Wherein R ₁ is lower alkyl, R ₂ and R ₃ may be the same or different and are hydrogen or lower alkyl, R ₄ is a phenyl or phenoxy nucleus, and is halogen or lower _May be mono- to tris-substituted by the same or different substituents which are alkoxy, R ₅ is a phenyl group, which may be the same or different, which is halogen, lower alkyl, lower alkoxy or nitro A phenyl group, or a pyridyl group, or a lower alkyl group which may be mono- to tris-substituted by a good substituent, Q is —O— or —COO—, and n is equal to 0, 1 or 2 , M and q are independently of each other equal to 0 or 1, and p is an integer in the range of 0-9. ]

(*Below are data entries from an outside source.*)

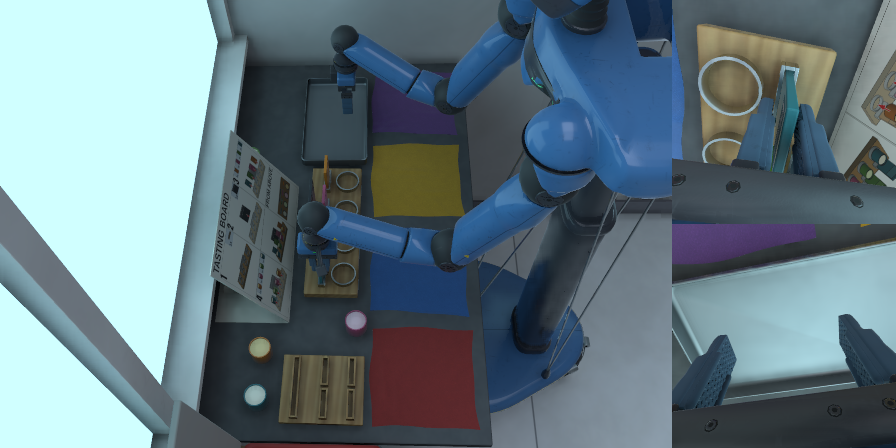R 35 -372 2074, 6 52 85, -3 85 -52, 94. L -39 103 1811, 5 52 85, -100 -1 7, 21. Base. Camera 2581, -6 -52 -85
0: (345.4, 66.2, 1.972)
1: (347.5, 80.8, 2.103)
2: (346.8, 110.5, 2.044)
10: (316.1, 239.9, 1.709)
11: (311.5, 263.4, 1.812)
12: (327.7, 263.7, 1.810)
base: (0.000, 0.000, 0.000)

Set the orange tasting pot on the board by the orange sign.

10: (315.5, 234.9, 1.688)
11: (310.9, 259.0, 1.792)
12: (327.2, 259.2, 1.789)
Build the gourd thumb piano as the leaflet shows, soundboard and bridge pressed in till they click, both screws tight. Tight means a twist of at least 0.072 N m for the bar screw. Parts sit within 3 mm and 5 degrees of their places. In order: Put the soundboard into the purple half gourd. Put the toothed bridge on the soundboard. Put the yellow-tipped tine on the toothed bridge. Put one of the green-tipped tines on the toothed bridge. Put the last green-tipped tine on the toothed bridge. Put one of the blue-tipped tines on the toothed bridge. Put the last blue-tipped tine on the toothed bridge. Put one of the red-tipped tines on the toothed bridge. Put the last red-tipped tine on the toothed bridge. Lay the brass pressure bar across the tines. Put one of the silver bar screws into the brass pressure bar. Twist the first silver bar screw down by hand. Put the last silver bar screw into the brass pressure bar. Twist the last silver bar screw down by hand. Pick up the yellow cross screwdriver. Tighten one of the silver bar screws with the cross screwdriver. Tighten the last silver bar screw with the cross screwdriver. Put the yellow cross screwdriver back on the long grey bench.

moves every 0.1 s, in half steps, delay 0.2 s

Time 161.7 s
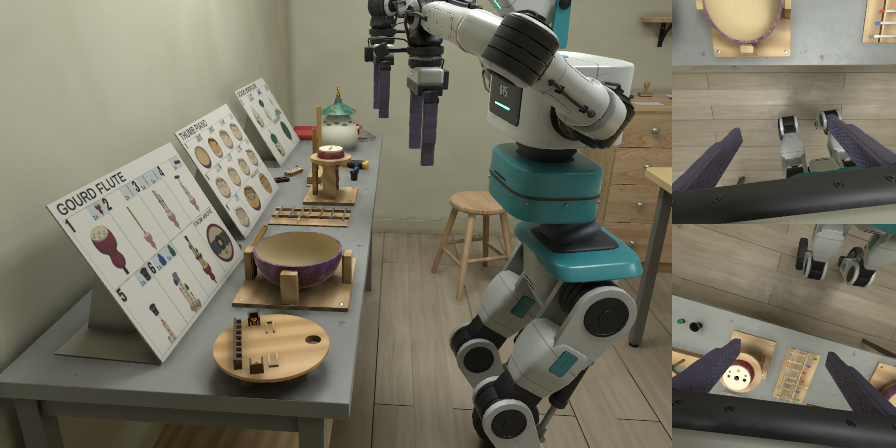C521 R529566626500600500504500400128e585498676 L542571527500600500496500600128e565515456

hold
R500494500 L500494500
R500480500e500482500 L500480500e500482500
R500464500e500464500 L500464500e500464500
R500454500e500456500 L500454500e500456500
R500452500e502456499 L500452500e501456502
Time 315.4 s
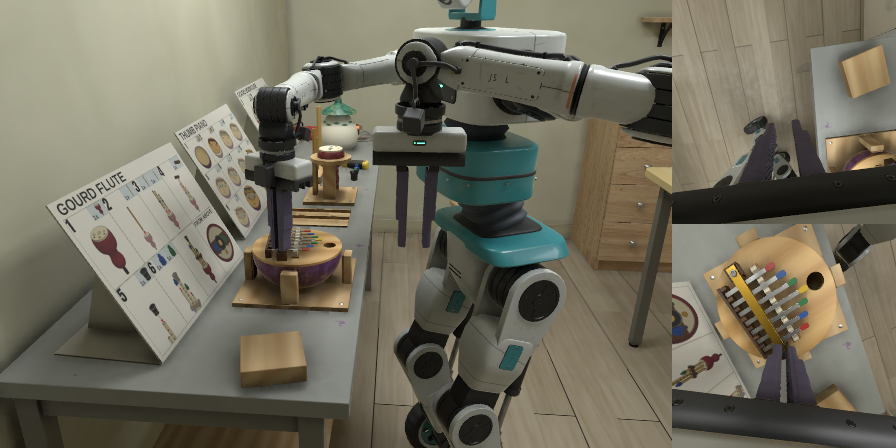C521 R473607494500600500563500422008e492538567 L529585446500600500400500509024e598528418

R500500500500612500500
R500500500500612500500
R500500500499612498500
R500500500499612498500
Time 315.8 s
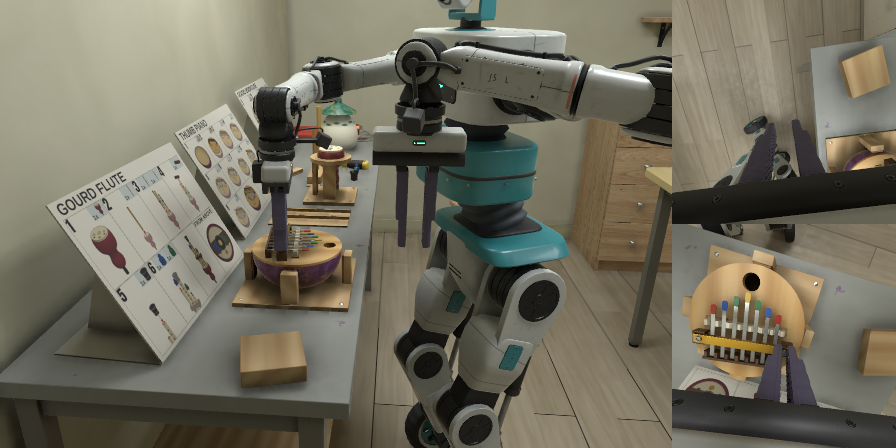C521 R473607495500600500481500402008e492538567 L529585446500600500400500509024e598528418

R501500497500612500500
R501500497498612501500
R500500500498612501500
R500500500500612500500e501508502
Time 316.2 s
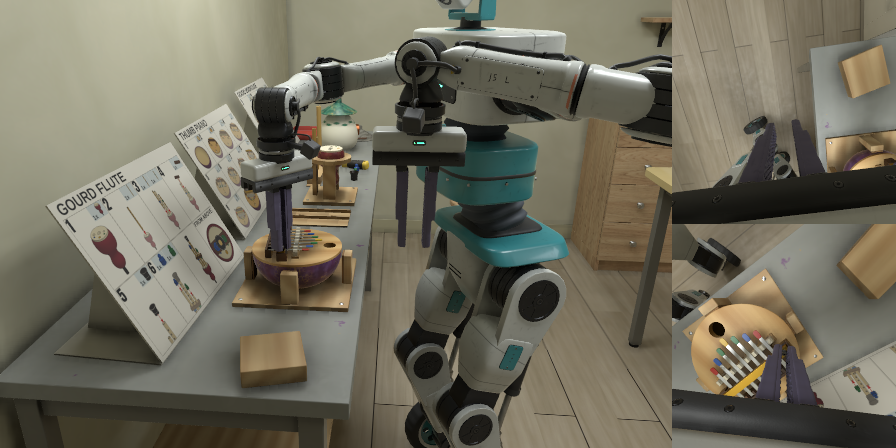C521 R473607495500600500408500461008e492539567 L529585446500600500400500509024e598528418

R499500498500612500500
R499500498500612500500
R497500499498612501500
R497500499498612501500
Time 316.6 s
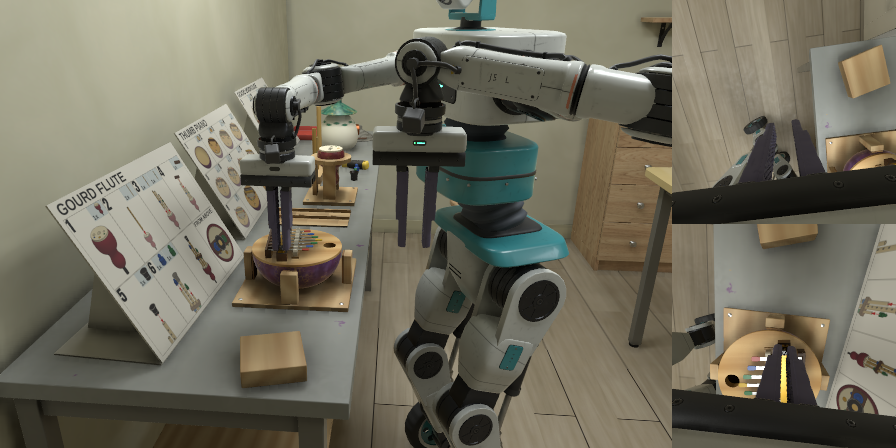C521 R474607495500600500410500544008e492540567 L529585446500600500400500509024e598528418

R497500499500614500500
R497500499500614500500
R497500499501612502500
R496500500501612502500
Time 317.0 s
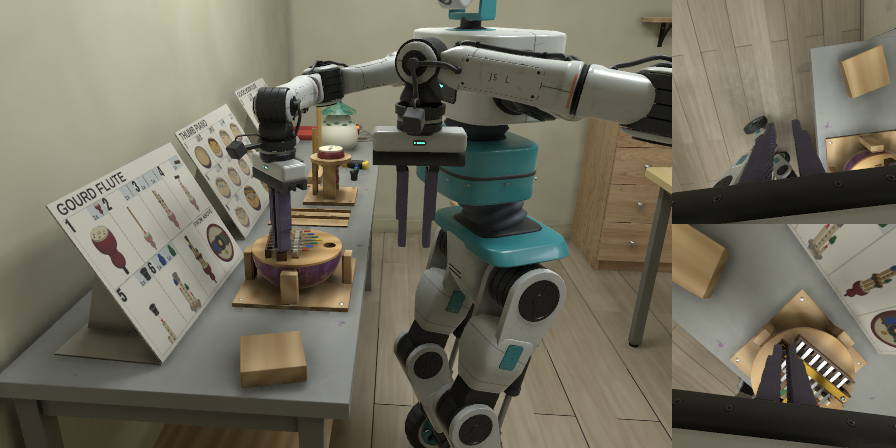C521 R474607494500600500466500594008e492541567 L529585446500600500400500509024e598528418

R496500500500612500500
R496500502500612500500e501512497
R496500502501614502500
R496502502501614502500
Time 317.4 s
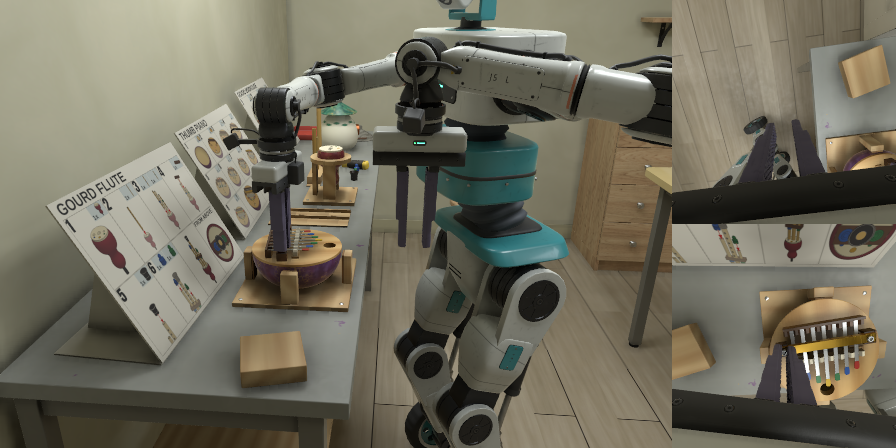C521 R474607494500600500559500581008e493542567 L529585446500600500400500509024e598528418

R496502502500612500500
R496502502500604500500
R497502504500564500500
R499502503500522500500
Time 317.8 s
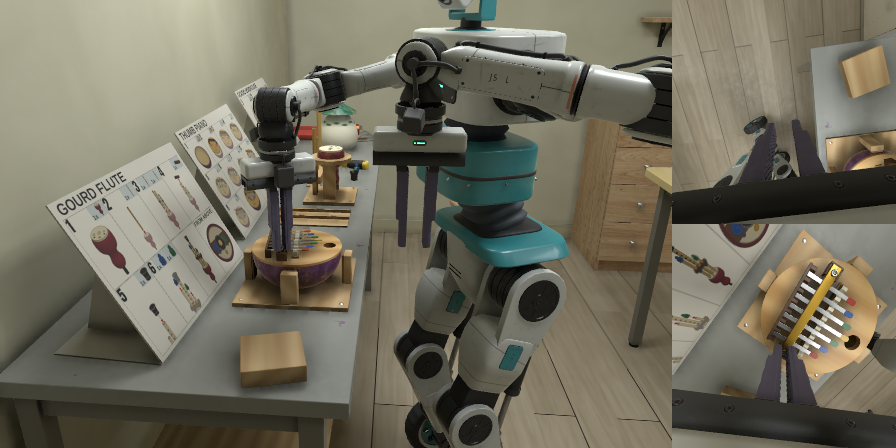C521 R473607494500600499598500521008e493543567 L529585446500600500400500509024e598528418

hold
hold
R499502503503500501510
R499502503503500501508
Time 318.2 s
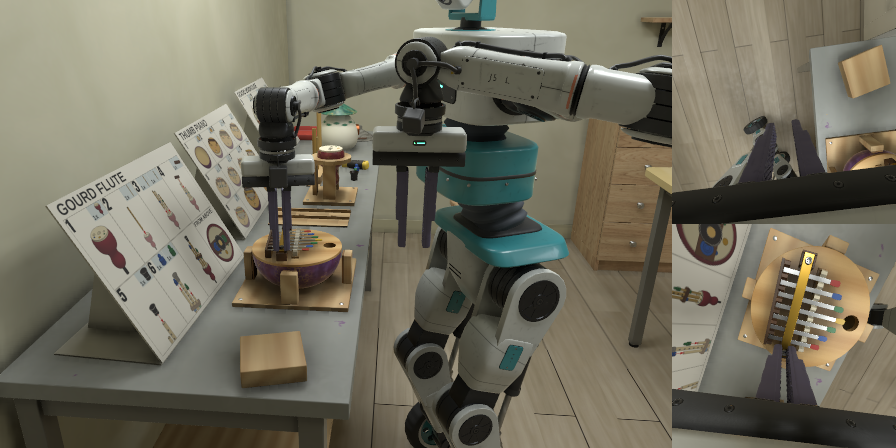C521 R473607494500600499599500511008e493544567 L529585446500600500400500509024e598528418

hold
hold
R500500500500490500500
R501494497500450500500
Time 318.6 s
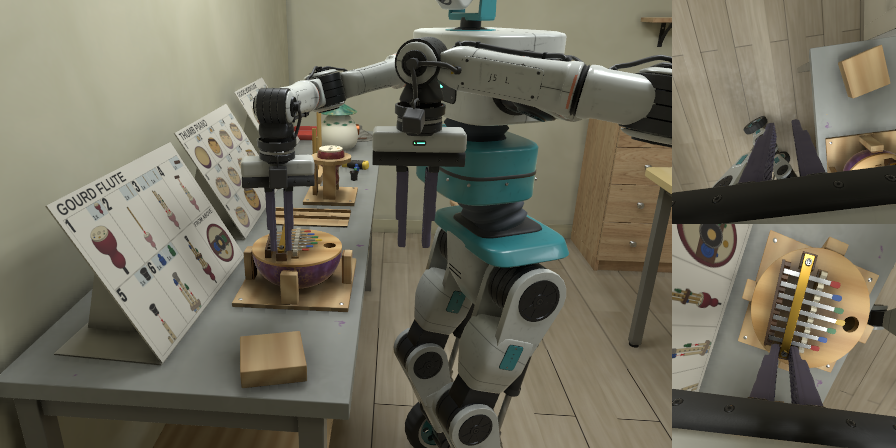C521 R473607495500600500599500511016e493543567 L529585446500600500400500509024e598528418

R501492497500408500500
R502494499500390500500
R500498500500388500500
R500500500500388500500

B) laxatives, antidiarrheal agents, antibiotics, antiulcer agents, gastric secretion inhibitors, peristaltic stimulants, serotonin (5HT ₃ ) receptor antagonists, serotonin (5HT ₄ ) A composition comprising a safe and effective amount of a gastrointestinal active agent selected from the group consisting of a receptor agonist, a selective serotonin reuptake inhibitor, and mixtures thereof. The composition of claim 1, comprising:
a) The laxative is methylcellulose, sodium carboxymethylcellulose, malt soup extract, polyacrylic resin, psyllium seed, dioctyl sulfosuccinate dicalcyl and potassium sulfosuccinate dioctyl sulfosuccinate sodium, mineral oil, magnesium citrate, water Selected from the group consisting of magnesium oxide, magnesium sulfate, monosodium phosphate, disodium phosphate, sodium hydrogen phosphate, glycerin, anthraquinones, diphenylmethanes, castor oil, and mixtures thereof;
b) The antidiarrheal agent comprises a natural anesthetic agent, a synthetic anesthetic agent, an anticholinergic agent, acetyl tannic acid, albumin tannate, alcophanone, aluminum salicylate, catechin, lidamidine, mebikin, trilium, uzalin and mixtures thereof Selected from the group;
c) The anti-ulcer agent is an aceglutamide aluminum complex, ε-acetamidocaproic acid zinc salt, acetoxolone, alvaprostil, benexate hydrochloride, bismuth citrate half (dried), carbenoxolone, cetraxate, cimetidine, enprostil, Ezaprazole, famotidine, phthalxylide, gefamate, guaiazulene, irsogladine, nizatidine, omeprazole, ornoprostil, γ-oryzanol, pifamine, pirenzepine, pranotol, ranitidine, lioprostil, rosaprostol, rotraxate, roxalzine acetate, sofaralcon Selected from the group consisting of Fate, Teprenone, Trimoprostil, Srithiodine, Troxipide, Zolimidine, and mixtures thereof ;
d) the gastric secretion inhibitor is selected from the group consisting of enterogastron, octreotide, and mixtures thereof;
e) the peristaltic stimulant is selected from the group consisting of metoclopromide, cisapride, domperidone, and mixtures thereof;
f) the serotonin (5HT ₃ ) receptor antagonist is selected from the group consisting of lenzapyrido, silane cetron, ondansetron, alosetron, and mixtures thereof;
g) the serotonin (5HT ₄ ) receptor agonist is selected from the group consisting of tegaserod, purcarpride, and mixtures thereof;
h) the selective serotonin reuptake inhibitor is selected from the group consisting of fluoxetine, fluvoxamine, paroxetine, sertraline, and mixtures thereof;
i) The antibiotic is a nitroimidazole antibiotic group, tetracyclines, penicillins, cephalosporins, carbopenems, aminoglycosides, macrolide antibiotic group, lincosamide antibiotic group, 4-quinolones, rifamycins, Nitrofurantoin, 10- (1-hydroxyethyl) -11-oxo-1-azatricyclo [7.2.0.0.3.8] undec-2-ene-2-carboxylic acid derivatives, and mixtures thereof Selected from the group consisting of
Composition.   2. The composition of claim 1, further comprising an anti-inflammatory compound.   4. The composition of claim 3, wherein the inflammatory compound is selected from the group consisting of corticosteroids, non-steroidal anti-inflammatory compounds, and mixtures thereof.   The composition of claim 1, wherein the composition is in the form of a tablet, capsule, microcapsule, suspension, solution, injection, rectal suppository, rectal cream, rectal ointment, rectal gel.   2. The composition of claim 1, wherein the amino ether oxide and / or amino ester oxide is selected from the group consisting of trimebutine, fedotodine, and mixtures thereof.   2. The composition of claim 1, wherein the gastrointestinal active agent is a laxative.   A method of treating or preventing gastrointestinal disorders comprising administering a safe and effective amount of the composition of claim 1 to a mammal in need of such treatment.